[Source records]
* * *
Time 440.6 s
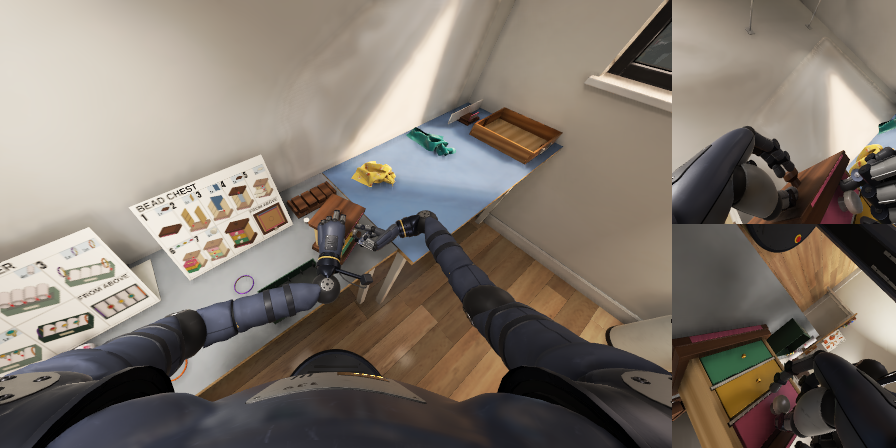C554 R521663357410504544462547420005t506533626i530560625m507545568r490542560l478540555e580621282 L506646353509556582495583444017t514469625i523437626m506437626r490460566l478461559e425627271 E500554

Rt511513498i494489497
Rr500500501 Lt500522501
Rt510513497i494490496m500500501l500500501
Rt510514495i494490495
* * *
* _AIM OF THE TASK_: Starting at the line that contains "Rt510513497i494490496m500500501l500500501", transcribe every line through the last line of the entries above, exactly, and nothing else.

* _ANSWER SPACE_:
Rt510513497i494490496m500500501l500500501
Rt510514495i494490495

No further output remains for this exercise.